With the power of ClaimWise™, we are able to review every line of every medical claim for accuracy and completeness, regardless of the claim amount. Our primary goal is to enhance claim payment accuracy and save plans money by finding errors, duplications, and fraud. Our team has worked extensively with both payors and providers, so we are able to identify errors that other claim review companies neglect to find. You can learn more about our services here.

Benefits and outcomes

For Payors

Let us start by reiterating that we’re a team-forward company. We understand that your team matters to you, just like ours matters to us. One of our top priorities is minimizing member disruption and ensuring seamless integration on our end. That’s one of the reasons we offer claims reviews without recurring fees or minimum, so we only get paid if you save money. Nokomis’ ClaimWise™ saves plans an average of $20 PMPM (per member, per month) with little to no disruption by ensuring claim accuracy on every claim. Payors can expect consistent savings and a strong team to support any of their additional needs. For more information on potential savings, check out our “claim of the week” every week on LinkedIn.

For Members

When a provider bills codes in error and for services that are not supported, the plan often pays, but so do members. Through deductibles and coinsurance, member patients pay the first several hundred dollars in claims and may be responsible for up to several thousand in out-of-pocket costs. If claims are denied due to inappropriate coding or unsupported services being billed, members benefit directly by reducing their share of the claim liability.

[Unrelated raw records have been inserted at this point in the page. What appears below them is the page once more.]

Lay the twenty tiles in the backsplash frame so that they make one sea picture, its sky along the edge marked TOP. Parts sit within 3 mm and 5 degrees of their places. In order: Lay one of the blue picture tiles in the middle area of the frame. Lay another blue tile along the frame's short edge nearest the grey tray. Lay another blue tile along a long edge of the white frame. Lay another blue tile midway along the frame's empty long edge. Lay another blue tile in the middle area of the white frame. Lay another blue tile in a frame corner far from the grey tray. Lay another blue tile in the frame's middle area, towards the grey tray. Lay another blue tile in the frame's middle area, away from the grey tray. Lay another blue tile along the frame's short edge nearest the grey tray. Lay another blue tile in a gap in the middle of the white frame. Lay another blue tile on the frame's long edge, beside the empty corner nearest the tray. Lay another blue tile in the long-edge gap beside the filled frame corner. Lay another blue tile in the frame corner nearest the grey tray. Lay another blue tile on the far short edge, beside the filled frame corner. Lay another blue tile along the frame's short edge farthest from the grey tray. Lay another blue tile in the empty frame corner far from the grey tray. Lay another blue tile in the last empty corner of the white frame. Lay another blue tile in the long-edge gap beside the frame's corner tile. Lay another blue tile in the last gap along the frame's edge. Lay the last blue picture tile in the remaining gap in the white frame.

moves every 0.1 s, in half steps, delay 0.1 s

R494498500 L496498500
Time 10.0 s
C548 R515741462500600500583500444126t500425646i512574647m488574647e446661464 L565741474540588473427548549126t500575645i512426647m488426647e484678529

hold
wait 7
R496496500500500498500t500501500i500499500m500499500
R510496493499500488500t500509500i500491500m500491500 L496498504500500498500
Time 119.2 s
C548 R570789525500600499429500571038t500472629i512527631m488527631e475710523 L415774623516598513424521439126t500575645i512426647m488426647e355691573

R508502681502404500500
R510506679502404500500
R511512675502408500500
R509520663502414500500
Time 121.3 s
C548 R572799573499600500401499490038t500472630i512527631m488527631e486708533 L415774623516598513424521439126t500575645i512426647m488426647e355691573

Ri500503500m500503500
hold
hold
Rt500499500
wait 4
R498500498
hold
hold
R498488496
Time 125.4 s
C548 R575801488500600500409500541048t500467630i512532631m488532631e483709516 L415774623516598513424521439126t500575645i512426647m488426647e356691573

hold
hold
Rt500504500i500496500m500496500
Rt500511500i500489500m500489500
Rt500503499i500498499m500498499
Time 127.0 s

Certainly in lower-dollar claims, which might be the first claims made on behalf of a member in a given benefit period, avoiding inappropriate claims means that members will likely have lower out of pocket costs. For larger claims, patients would also be spared the cost-sharing expense on inappropriate billings, delaying or avoiding altogether some of their out-of-pocket spending.
Without member or provider disruption, Nokomis discovers claim inaccuracies of all sizes to immediately secure savings for health plans. Email to learn more about how Nokomis provides personalized, efficient solutions to bring accuracy and savings to health plan claims payments.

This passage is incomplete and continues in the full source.